山岡にアフリカンベッド?

 「岐阜県恵那市山岡町で特産の細寒天の生産が最盛期を迎えている。市街地で最低気温が氷点下4・2度を記録し、厳しい冷え込みとなった23日、老舗の丸平寒天産業(西尾憲之社長)では、従業員が白い息を吐きながら天日干しの作業をした。」(岐阜新聞1月24日) 

 こんなローカルニュースが話題になる季節になりました。私も何度か寒天作りの様子を見に行ったことがありますが、この、細寒天生産量日本一を誇る山岡町で寒天の生産が始まったのは昭和初期と言われます。しかし、寒天作りの歴史は江戸時代初期にまで遡るようです。 

「寒天・ところてん読本」(著:松橋 鐵治郎)によれば、貞享2(1685)寒い冬の時期に、島津氏率いる薩摩藩の一行が参勤交代の道すがら、京都の伏見に陣をとった際、旅館『美濃屋』の主人・美濃太郎左衛門はその頃京都で作られていたトコロテンで島津氏をもてなしたそうです。その際の食べ残しのトコロテンを戸外に出しておいたところ、寒さのせいで凍結した後に乾燥した、乾いたトコロテンを発見しました。この「フリーズドライ」のトコロテンをもう一度水で戻し、再びトコロテンを作ったところ、元のものよりも見た目美しく、海藻臭さが無い美味しいものが出来たのです。 

美濃屋の主人は、フリーズドライのトコロテンを、黄檗山萬福寺を開創した「隠元禅師」に試食してもらったところ、質素な精進料理の食材として活用できると奨励されたそうです。その際に、名前を尋ねられましたが、まだ決めていなかったため、作られた旨を伝えると、隠元禅師は「寒天」と命名しました。「寒」空に放置して作るところ「てん」から、命名したといいます。

 そして、時代は進み、江戸時代末期の天保年間(1830年〜1843)。全国を旅する信州の行商人、小林粂左衛門は京都の寒天を見て、故郷信州の寒さに、寒天作りが適しているのではないか、と考え、さっそく諏訪地方に広めました。寒天作りは、諏訪地方の農家の農閑期の副業として広まったそうです。なお、原料となるテングサは伊豆から大量に買い付けていたそうです。そして、寒天製造は次第に諏訪地方の名産品として定着するようになります。

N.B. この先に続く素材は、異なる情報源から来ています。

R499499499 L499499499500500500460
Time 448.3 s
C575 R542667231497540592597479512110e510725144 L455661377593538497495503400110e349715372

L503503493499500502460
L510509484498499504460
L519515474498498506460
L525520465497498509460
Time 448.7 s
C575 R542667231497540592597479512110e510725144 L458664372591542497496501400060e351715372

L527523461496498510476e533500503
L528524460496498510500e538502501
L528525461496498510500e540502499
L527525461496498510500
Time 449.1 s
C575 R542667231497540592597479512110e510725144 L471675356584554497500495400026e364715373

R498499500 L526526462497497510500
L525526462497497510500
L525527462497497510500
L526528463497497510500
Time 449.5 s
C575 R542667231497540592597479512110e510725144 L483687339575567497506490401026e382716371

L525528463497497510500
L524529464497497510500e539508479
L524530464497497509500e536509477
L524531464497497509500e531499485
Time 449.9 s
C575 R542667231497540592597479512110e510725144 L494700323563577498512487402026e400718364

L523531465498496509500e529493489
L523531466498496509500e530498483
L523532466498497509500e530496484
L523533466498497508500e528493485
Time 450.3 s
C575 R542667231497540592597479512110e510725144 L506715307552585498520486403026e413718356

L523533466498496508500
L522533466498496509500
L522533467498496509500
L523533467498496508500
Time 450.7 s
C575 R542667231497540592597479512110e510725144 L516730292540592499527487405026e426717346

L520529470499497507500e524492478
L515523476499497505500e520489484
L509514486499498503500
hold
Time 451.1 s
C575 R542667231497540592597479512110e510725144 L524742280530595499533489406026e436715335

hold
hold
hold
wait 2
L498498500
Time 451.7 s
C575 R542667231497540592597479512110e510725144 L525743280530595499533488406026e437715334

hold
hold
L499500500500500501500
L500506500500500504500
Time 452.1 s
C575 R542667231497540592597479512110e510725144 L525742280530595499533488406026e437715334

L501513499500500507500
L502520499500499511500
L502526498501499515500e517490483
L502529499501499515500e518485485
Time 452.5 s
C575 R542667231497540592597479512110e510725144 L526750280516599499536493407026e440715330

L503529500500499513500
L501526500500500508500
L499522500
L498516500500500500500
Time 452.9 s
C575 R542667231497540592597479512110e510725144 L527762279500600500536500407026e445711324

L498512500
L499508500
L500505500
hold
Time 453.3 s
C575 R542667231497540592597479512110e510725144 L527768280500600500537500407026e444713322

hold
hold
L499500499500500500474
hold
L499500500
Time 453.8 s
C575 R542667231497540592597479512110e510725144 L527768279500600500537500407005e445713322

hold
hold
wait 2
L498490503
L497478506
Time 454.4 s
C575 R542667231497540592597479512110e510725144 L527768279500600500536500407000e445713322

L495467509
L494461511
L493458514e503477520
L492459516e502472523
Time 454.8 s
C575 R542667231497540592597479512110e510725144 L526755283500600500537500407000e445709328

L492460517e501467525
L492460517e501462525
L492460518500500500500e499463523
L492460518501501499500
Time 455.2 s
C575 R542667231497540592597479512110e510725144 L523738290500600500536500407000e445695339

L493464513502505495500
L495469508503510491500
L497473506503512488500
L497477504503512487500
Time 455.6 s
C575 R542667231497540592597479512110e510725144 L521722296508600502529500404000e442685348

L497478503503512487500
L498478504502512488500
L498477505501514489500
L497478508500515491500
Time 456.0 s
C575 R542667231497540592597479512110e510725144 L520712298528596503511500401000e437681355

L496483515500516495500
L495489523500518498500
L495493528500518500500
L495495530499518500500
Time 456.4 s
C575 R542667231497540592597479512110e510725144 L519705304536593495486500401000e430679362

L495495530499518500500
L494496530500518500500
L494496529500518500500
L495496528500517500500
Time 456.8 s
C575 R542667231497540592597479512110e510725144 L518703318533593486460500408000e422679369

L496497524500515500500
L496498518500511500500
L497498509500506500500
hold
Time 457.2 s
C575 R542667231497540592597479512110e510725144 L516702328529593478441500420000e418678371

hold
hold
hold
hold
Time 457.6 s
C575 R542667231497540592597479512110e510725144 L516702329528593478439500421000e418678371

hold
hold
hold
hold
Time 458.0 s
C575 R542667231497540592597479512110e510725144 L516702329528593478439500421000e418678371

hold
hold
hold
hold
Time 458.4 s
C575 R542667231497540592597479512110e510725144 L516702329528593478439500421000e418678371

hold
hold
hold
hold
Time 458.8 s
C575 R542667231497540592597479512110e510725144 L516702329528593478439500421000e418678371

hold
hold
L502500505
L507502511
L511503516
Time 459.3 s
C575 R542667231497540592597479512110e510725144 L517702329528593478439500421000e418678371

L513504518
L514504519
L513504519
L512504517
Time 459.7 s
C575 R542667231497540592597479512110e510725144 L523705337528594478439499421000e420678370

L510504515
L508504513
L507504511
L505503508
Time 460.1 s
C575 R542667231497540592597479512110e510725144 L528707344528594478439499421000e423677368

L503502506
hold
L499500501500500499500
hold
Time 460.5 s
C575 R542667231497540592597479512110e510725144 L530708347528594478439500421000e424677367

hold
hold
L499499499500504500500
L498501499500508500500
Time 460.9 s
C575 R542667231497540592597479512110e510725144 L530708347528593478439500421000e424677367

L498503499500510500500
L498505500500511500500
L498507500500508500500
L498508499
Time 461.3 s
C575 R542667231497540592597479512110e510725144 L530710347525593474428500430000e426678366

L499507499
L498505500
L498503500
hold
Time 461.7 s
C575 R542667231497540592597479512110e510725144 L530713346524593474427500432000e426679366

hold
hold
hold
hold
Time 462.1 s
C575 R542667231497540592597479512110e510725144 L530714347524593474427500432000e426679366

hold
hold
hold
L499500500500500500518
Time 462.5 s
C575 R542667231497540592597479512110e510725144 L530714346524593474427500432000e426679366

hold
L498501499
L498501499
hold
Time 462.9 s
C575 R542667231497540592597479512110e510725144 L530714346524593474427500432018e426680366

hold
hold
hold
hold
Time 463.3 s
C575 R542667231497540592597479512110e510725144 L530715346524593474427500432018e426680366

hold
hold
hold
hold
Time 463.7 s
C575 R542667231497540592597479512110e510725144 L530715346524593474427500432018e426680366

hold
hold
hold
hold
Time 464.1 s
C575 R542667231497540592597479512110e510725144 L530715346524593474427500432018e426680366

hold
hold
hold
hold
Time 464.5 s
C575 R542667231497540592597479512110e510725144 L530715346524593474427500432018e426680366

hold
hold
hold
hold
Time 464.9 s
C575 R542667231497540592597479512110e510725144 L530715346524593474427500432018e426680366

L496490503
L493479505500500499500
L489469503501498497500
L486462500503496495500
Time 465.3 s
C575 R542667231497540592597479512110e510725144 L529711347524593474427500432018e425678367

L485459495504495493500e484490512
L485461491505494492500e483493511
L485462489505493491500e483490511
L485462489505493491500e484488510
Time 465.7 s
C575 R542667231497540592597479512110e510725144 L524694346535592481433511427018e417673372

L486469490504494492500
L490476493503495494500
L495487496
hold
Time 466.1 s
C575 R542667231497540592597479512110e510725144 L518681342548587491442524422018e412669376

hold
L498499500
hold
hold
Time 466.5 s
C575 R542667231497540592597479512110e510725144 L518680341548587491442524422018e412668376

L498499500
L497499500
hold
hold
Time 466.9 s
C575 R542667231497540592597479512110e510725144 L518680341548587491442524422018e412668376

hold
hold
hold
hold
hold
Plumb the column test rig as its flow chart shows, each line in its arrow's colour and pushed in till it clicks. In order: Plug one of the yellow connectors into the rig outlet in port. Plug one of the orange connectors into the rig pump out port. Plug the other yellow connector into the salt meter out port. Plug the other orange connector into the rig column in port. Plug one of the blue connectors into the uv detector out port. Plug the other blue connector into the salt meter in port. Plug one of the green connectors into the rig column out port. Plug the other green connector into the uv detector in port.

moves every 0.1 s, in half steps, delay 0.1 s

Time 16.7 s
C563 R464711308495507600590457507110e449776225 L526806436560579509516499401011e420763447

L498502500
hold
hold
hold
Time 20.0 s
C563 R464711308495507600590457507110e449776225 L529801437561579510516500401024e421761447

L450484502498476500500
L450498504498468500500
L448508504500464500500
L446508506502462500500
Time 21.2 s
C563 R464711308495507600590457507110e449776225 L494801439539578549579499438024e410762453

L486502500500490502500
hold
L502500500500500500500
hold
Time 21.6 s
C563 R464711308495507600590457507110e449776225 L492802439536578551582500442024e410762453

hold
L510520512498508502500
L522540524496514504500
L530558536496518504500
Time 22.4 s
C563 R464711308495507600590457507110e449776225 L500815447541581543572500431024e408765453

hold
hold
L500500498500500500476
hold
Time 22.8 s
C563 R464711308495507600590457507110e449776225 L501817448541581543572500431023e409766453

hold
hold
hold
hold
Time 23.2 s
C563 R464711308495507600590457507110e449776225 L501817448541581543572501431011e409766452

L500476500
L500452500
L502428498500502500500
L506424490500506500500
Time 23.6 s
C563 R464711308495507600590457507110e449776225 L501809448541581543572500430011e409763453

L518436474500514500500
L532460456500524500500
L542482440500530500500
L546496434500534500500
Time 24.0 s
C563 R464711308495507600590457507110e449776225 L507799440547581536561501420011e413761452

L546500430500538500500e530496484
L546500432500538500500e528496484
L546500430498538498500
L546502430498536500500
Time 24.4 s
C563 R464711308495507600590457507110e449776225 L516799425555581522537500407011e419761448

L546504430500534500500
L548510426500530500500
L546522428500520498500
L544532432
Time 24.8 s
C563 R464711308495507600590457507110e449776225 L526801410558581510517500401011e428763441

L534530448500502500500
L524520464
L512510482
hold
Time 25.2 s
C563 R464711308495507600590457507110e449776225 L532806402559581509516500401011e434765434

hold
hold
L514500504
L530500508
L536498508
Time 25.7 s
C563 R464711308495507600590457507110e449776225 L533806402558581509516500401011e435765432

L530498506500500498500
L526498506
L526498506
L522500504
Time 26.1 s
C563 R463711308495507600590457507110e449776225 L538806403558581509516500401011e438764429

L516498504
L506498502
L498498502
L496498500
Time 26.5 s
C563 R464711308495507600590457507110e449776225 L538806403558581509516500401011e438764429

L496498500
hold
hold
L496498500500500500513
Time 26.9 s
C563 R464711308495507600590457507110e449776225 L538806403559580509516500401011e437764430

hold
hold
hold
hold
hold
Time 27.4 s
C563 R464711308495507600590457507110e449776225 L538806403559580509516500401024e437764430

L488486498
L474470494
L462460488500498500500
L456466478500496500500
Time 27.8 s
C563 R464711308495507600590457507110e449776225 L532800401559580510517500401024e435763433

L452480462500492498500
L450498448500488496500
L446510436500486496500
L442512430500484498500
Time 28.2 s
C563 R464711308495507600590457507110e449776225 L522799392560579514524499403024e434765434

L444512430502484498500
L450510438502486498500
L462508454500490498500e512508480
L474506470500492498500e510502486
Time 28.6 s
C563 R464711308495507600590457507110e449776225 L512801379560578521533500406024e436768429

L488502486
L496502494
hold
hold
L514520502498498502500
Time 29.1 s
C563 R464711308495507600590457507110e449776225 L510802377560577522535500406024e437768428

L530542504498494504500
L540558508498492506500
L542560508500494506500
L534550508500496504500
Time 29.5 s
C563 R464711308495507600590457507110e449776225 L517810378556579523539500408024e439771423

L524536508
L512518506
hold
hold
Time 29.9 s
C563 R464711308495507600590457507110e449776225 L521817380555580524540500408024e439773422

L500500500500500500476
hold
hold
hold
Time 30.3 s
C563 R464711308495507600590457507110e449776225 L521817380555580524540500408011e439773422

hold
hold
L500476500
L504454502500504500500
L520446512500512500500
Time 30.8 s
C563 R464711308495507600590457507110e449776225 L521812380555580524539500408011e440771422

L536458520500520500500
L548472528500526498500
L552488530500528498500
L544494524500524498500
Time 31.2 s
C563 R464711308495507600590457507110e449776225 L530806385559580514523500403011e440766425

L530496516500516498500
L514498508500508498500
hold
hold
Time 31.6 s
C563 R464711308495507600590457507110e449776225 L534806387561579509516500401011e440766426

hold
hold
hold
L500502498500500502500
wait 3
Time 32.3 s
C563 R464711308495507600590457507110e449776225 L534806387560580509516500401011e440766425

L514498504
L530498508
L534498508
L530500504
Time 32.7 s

 そうした気候風土が似ている岐阜県でも寒天作りが行われた訳ですが、実は、最初に細寒天作りを始めたのは山岡町ではなく、隣の岩村町だったそうです。稲刈りが終わったあとの冬場の農家の副業として生産が始まったようで、その岩村町に倣って山岡町でも寒天栽培を始めたところ、より気候に合っていたことから、やがて山岡町での生産量が拡大していきます。最盛期には寒天製造業者が100社以上存在していたと言われていますが、現在では、安い外国産などに押されてしまい20社程度にまで減少しているそうです。

 そんな東濃地域での風物詩となった細寒天作りの風景を見ると、私は全く場所も品物も異なる、コーヒーを天日乾燥する「アフリカンベッド」を連想してしまいます。コーヒーノキから摘み取られたコーヒー豆は、集められて乾燥させますが、その乾燥方法としては、天日乾燥、機械乾燥、天日乾燥と機械乾燥の併用などが知られています。その天日乾燥の中の1つの乾燥方法として、アフリカンベッドを使ってコーヒー豆を乾燥させるという方法が存在しています。

 アフリカンベッドとは、アフリカ大陸のコーヒー生産地(特に東アフリカ)で採用されているコーヒー豆乾燥方法で、乾燥させるために木や金属製の枠を作って棚を作り、そこに網のネットを張った構造をしています。水洗処理したコーヒー豆を乾燥させる光景が、寒天を凍結乾燥させる白い棚と似ているのです。

 ちなみに、一般的な天日乾燥は、パティオと呼ばれるコンクリート製の広場にコーヒー豆を広げて乾燥させています。コーヒー豆のハンドピックをしていると、時々パティオのコンクリート片が見つかるので、産地でどのような乾燥方法が採用されているのか知ることができます。

 コーヒー栽培が出来ない地域で、コーヒーとは無縁の地場産業のニュースを目にし、遠く離れたコーヒー産地の様子に思いを馳せるのでした。